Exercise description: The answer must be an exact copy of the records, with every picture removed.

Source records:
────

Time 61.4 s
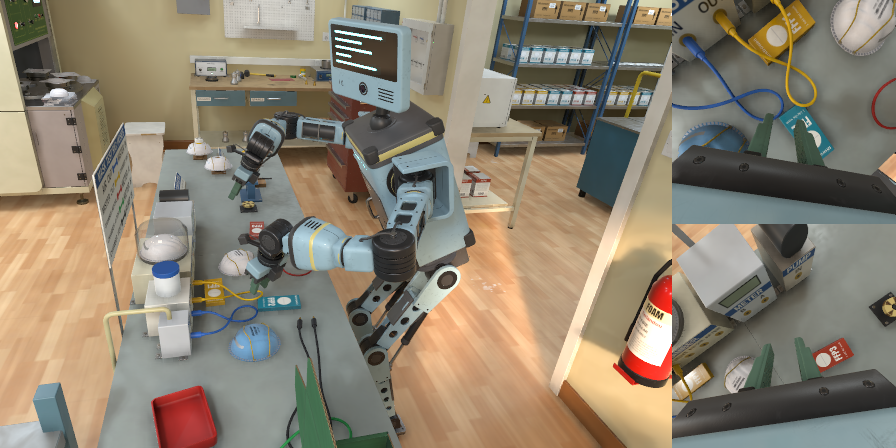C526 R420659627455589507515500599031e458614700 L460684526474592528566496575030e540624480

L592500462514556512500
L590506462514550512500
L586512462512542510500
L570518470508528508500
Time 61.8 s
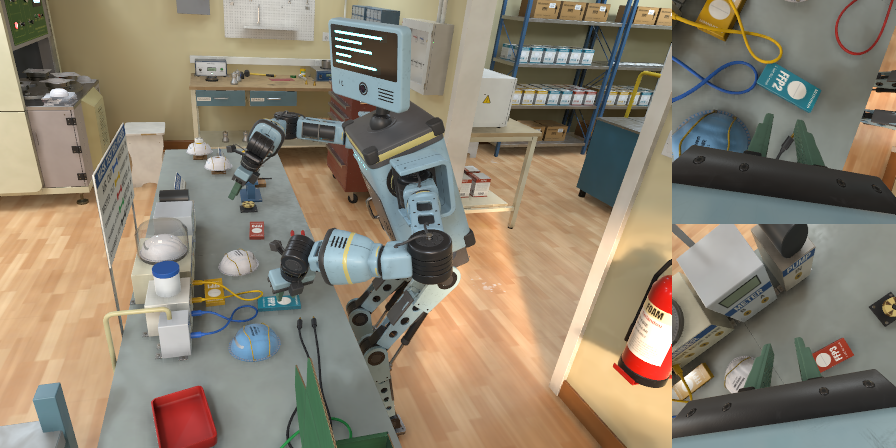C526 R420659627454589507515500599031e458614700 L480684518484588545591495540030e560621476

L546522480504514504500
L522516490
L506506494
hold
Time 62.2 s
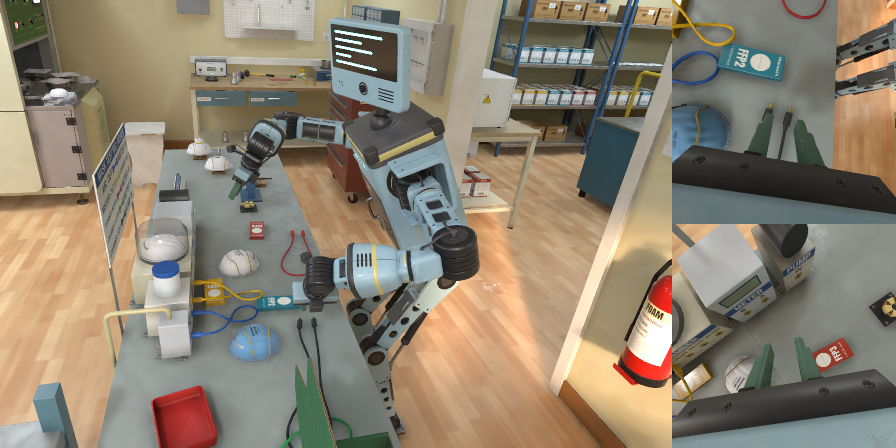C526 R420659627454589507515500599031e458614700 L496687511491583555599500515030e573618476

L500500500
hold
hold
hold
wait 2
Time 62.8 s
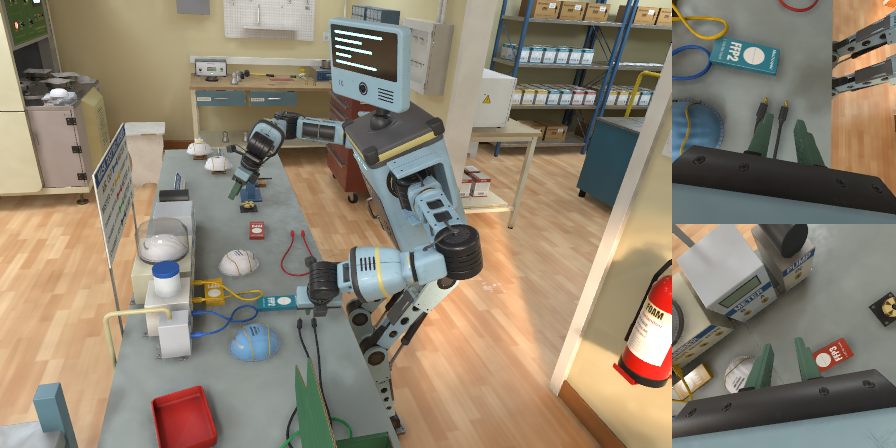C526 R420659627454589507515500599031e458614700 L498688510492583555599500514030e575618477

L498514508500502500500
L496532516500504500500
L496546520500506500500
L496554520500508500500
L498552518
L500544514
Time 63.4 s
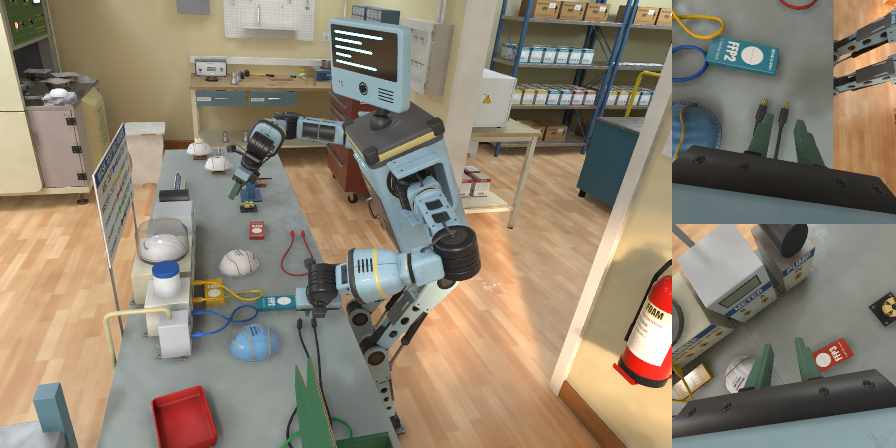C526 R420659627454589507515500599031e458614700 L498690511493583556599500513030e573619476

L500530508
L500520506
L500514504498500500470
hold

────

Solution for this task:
Time 61.4 s
C526 R420659627455589507515500599031e458614700 L460684526474592528566496575030e540624480

L592500462514556512500
L590506462514550512500
L586512462512542510500
L570518470508528508500
Time 61.8 s
C526 R420659627454589507515500599031e458614700 L480684518484588545591495540030e560621476

L546522480504514504500
L522516490
L506506494
hold
Time 62.2 s
C526 R420659627454589507515500599031e458614700 L496687511491583555599500515030e573618476

L500500500
hold
hold
hold
wait 2
Time 62.8 s
C526 R420659627454589507515500599031e458614700 L498688510492583555599500514030e575618477

L498514508500502500500
L496532516500504500500
L496546520500506500500
L496554520500508500500
L498552518
L500544514
Time 63.4 s
C526 R420659627454589507515500599031e458614700 L498690511493583556599500513030e573619476

L500530508
L500520506
L500514504498500500470
hold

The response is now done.